As far as the core2 and the pentuim 3 goes, there is a big gap in the middle you keep ignoring. It was the Pentium M and original core technology which was the direct basis of the core2 dou. it did not go directly from Pentium 3 to core2 like you are saying. The pentuim M came from a path paved with a lot of advancements.

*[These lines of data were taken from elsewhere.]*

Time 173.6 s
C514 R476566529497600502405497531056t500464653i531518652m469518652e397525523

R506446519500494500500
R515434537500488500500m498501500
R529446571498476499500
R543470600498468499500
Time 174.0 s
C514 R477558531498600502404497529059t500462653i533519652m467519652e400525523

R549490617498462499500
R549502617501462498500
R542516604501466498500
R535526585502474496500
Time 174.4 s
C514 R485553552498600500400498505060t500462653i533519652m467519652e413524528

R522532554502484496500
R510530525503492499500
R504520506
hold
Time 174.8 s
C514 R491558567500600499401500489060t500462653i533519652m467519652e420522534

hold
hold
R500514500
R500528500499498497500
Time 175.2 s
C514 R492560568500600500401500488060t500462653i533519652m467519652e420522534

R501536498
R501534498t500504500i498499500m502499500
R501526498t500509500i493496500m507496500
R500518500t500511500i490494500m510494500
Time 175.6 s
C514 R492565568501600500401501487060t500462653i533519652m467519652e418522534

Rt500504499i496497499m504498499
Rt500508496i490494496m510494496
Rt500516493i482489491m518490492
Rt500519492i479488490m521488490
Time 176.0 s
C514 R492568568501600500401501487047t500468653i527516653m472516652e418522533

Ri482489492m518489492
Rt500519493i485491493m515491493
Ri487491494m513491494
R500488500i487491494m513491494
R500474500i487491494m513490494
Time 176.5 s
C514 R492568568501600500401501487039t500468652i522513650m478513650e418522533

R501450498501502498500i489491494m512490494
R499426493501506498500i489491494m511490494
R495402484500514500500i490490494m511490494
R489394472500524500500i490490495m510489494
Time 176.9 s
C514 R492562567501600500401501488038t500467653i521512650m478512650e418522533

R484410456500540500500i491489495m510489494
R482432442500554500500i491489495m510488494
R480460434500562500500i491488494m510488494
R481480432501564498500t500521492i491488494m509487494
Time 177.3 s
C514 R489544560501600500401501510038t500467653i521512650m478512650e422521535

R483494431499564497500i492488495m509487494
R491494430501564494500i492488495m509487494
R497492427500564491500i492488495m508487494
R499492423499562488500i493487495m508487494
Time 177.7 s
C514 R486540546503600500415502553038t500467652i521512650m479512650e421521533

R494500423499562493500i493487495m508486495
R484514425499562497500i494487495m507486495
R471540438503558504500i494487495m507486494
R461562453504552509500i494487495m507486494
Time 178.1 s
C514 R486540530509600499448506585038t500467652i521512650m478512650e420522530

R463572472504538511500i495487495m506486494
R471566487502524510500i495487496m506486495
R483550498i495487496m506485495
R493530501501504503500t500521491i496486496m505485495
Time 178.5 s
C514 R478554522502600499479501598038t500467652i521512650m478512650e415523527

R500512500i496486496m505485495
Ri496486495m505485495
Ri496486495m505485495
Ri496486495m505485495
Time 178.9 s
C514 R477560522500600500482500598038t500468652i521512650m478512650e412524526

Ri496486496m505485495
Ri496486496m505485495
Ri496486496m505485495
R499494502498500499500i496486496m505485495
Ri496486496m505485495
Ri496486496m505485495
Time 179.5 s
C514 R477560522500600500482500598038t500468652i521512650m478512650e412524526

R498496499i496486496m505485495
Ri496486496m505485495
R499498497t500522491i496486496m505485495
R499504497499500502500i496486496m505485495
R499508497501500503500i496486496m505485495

intel did go backwards before they went forward, its my belief AMD must do something similar. your focusing completely missed my whole reasoning, one which is more about AMDs BD and less about the pentuim3. But yes, if you connect the dots from where the core2 came from, the Pentium 3 is in there but its direct architecture forefather is the pentuim M. A ultra low power path intel work which became extremely efficient and scaled like a dream. they used this for the basis of the core2, it wasnt just a Pentium 3 die shrunk! If thats all it was then AMD would have had a much better hand.

aigomorla · Oct 16, 2011

ocre said:
LOL! That doesnt mean that hyperthreading on netburst needs to be at 10ghz to be worth anything. i like how you tryed to pull that though..

this is what i heard from a lot of Intel people..

So unless u have some different views share them.

Becuase if i was really off im sure JHU would of corrected me, or IDC.

AtenRa · Oct 16, 2011

HT was ok in P4 with Windows XP SP2 and multi-threaded apps, Windows 2000 had a lot of performance problems and it was recommended from Intel themselves to disable HT in Win/Server 2000.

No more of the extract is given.